Le Conseil constitutionnel valide la loi autorisant la recherche sur les embryons

Dans sa décision du 1er août 2013 n°2013-674 DC, le Conseil constitutionnel a jugé la Loi tendant à modifier la loi n°2011-814 du 7 juillet 2011 relative à  la bioéthique en autorisant sous certaines conditions la recherche sur l’embryon et les cellules souches embryonnaires conforme à la Constitution. 

La loi bioéthique de 2004 avait permis aux chercheurs de pouvoir réaliser des recherches sur les cellules embryonnaires humaines, lesquelles étaient soumises à de strictes conditions. Le principe était alors celui de l’interdiction, assortie de dérogations exceptionnelles. Par suite, la loi du 7 juillet 2011 sur la bioéthique n’en n’a pas modifié le régime, lequel restait celui de l’interdiction avec dérogation. Toutefois les chercheurs français, et notamment l’INSERM, appelaient de leurs vœux une clarification du cadre législatif, estimant notamment urgent de « combler le retard accumulé ces dernières années« .

Le texte attendu par une partie de la communauté scientifique « depuis une dizaine d’années » a été adopté par l’Assemblée Nationale au début du mois de juillet 2013. Comportant un article unique modifiant la loi sur la bioéthique, il permet le passage à un régime d’autorisation sous – de strictes – conditions.

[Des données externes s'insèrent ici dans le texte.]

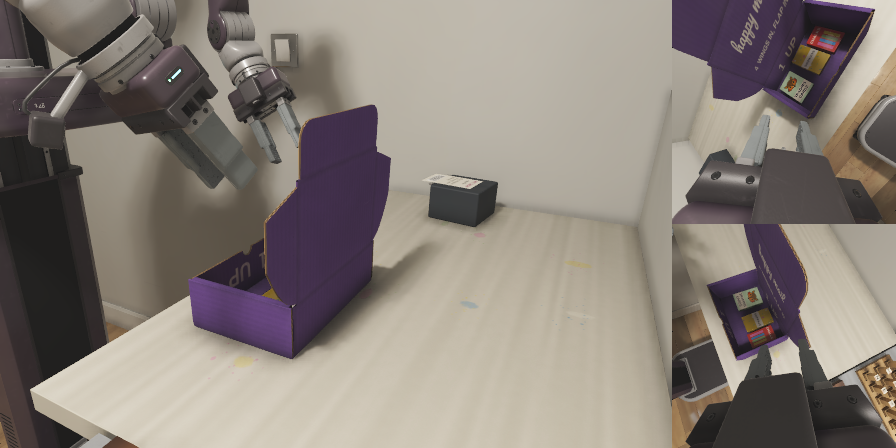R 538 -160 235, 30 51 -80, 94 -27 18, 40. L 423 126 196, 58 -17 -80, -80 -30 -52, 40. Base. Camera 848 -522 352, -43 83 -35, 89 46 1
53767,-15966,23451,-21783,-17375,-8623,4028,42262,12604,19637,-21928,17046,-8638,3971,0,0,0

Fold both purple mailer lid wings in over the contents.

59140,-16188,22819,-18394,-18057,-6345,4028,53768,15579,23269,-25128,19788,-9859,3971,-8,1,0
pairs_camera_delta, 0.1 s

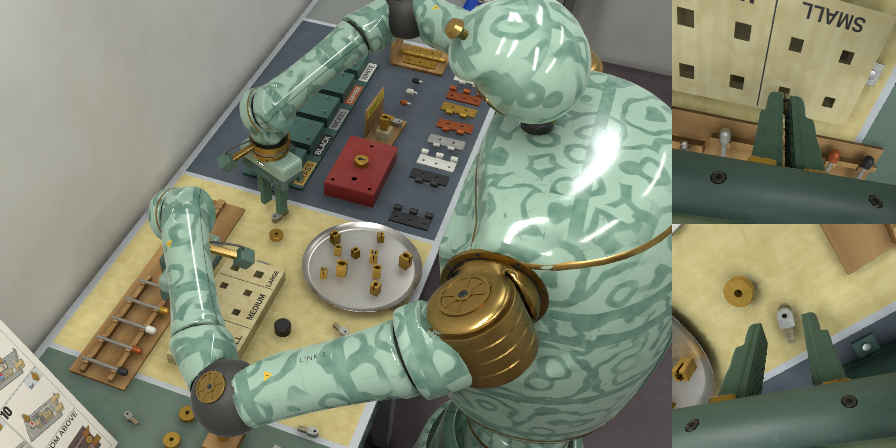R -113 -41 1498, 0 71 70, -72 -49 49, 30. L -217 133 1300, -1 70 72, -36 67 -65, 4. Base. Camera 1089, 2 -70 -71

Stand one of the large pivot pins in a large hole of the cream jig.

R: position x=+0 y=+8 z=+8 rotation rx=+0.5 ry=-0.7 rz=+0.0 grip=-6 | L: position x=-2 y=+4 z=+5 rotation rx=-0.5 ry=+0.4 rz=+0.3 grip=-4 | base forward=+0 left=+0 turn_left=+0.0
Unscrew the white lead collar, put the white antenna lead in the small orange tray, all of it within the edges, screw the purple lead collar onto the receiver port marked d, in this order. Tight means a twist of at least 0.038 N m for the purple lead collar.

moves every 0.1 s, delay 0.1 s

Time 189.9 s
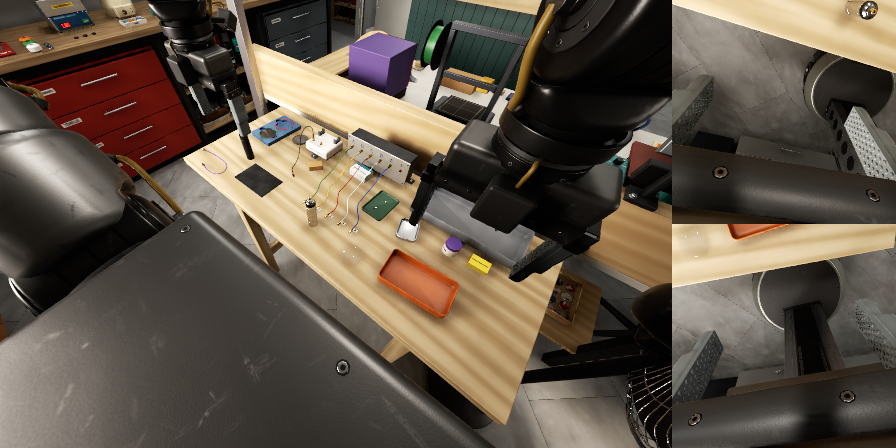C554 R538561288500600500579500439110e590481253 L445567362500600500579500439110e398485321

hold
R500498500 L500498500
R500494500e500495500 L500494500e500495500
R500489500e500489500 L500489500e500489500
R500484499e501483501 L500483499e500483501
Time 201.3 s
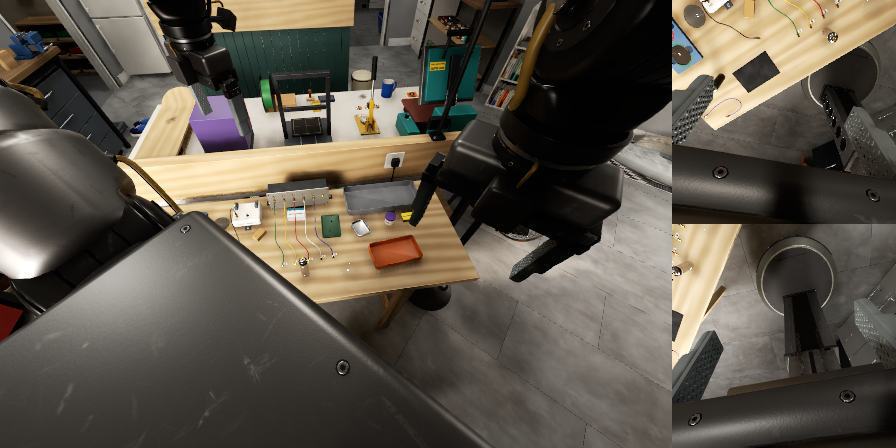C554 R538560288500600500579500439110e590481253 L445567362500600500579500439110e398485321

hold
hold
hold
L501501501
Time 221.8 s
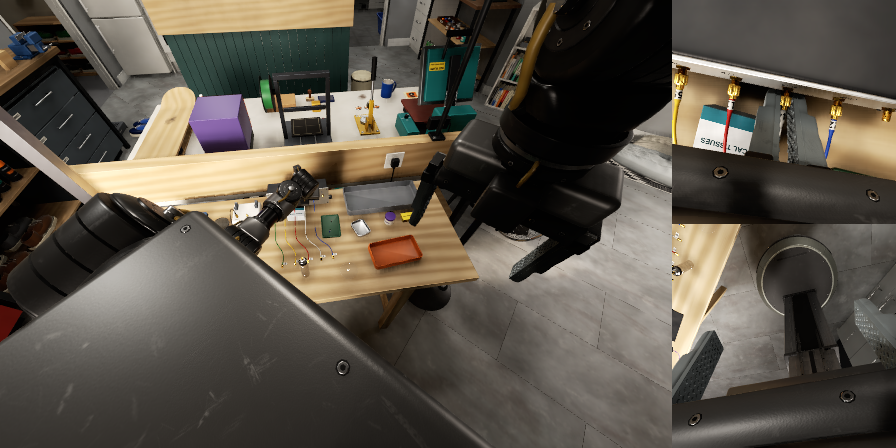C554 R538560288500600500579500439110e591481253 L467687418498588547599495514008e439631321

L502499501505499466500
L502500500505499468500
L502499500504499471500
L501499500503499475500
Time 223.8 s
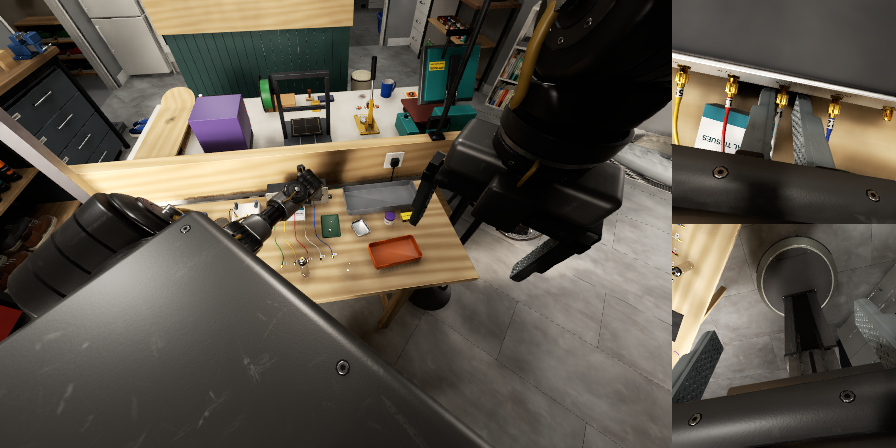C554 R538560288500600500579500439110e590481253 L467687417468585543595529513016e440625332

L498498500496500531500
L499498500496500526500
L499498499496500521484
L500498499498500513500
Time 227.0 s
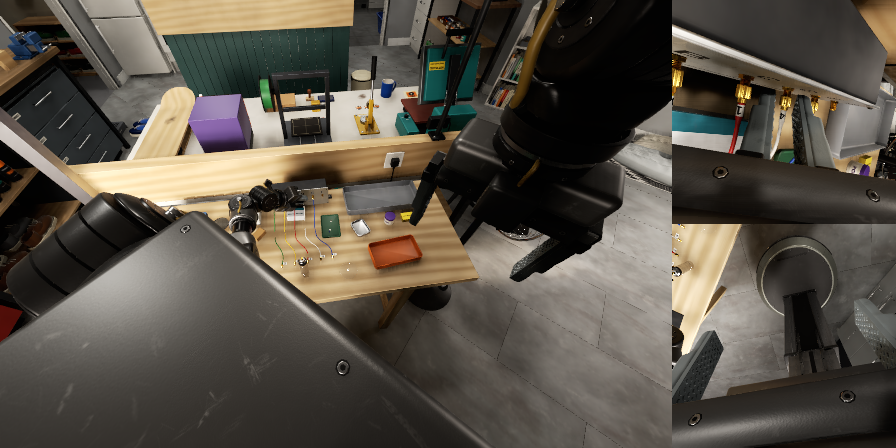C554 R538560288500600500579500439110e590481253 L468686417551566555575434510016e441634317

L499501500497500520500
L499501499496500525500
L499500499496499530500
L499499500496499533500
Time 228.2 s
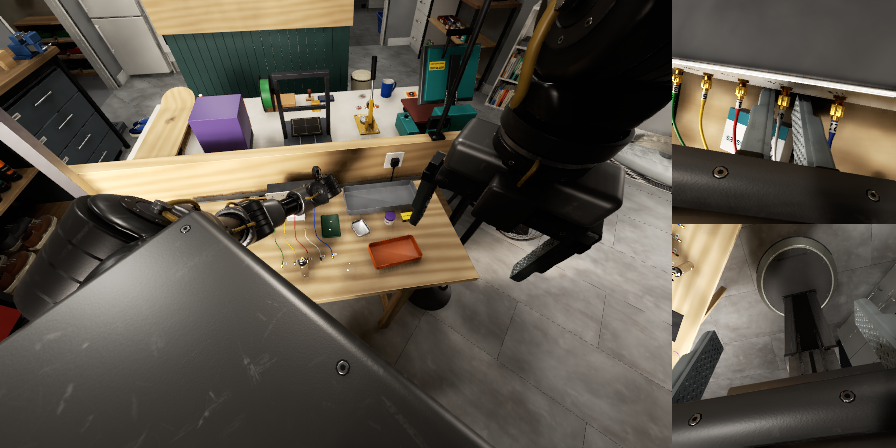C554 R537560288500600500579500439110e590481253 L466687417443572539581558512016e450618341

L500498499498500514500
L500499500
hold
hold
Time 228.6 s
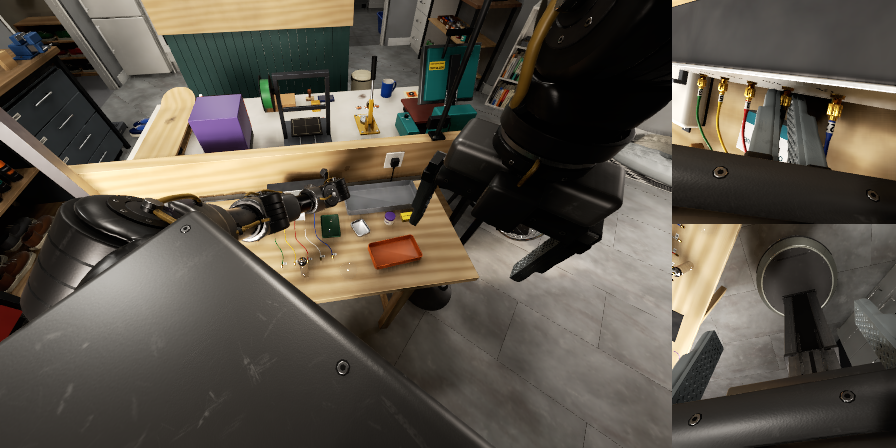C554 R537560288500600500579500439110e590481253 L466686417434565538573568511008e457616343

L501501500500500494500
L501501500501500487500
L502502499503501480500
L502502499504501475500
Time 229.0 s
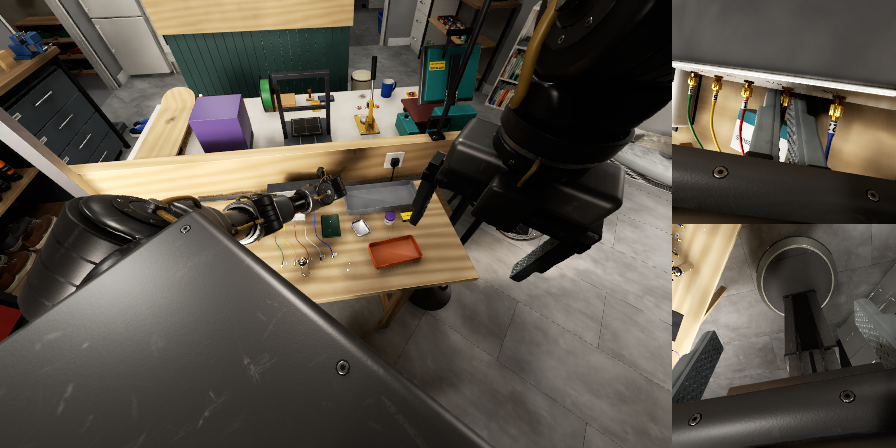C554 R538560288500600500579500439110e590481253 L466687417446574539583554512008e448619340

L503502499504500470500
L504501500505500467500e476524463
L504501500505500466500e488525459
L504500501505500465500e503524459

Saisi dans les conditions prévues au deuxième alinéa de l’article 61 de la Constitution (contrôle de constitutionnalité a priori), le Conseil constitutionnel était appelé à se prononcer sur la constitutionnalité de cette loi au regard de trois principaux moyens. Le premier, de procédure, était relatif à l’absence de saisine du Comité Consultatif National d’Ethique et d’autres organismes, en ayant recours à une proposition de loi ce qui était, selon les requérants, constitutif d’un détournement de procédure (I). Ensuite, les  juges du Palais Royal devaient se prononcer sur une éventuelle méconnaissance de l’objectif à valeur constitutionnelle d’accessibilité et d’intelligibilité de la loi ainsi que sur le moyen tiré de l’incompétence négative du législateur (II). Enfin, les auteurs de la saisine invoquaient le moyen tiré de l’atteinte au principe de sauvegarde de la dignité de la personne humaine (III).

Par sa décision du 1er août 2013, le Conseil constitutionnel juge la loi en conformité totale avec la Constitution.

I. Le fait d’éluder l’application de l’article L. 1412-1-1 du Code de la Santé Publique (CSP) en ayant recours à une proposition de loi n’est pas constitutif d’un détournement de pouvoir contraire à la Constitution.

Le Conseil rappelle que les dispositions de l’article L. 1412-1-1 du CSP n’ont qu’une « valeur législative ». De plus, l’article 39 alinéa premier de la Constitution dispose « L’initiative des lois appartient concurremment au Premier ministre et aux membres du Parlement ». Ainsi, « aucune règle constitutionnelle ou organique ne faisait obstacle au dépôt et à l’adoption de la proposition de loi dont est issue la loi déférée », les requérants n’étant dès lors pas fondés à soutenir que le recours à une proposition de loi et, partant, la non-application de l’article L. 1412-1-1 du CSP était constitutif d’un détournement de procédure. La loi soumise au contrôle du Conseil constitutionnel a donc été adoptée « selon une procédure conforme à la Constitution ».

Article L. 1412-1-1 du Code de la Santé Publique : « Tout projet de réforme sur les problèmes éthiques et les questions de société soulevés par les progrès de la connaissance dans les domaines de la biologie, de la médecine et de la santé doit être précédé d’un débat public sous forme d’états généraux. Ceux-ci sont organisés à l’initiative du Comité consultatif national d’éthique pour les sciences de la vie et de la santé, après consultation des commissions parlementaires permanentes compétentes et de l’Office parlementaire d’évaluation des choix scientifiques et technologiques.

A la suite du débat public, le comité établit un rapport qu’il présente devant l’Office parlementaire d’évaluation des choix scientifiques et technologiques, qui procède à son évaluation.

 En l’absence de projet de réforme, le comité est tenu d’organiser des états généraux de la bioéthique au moins une fois tous les cinq ans. »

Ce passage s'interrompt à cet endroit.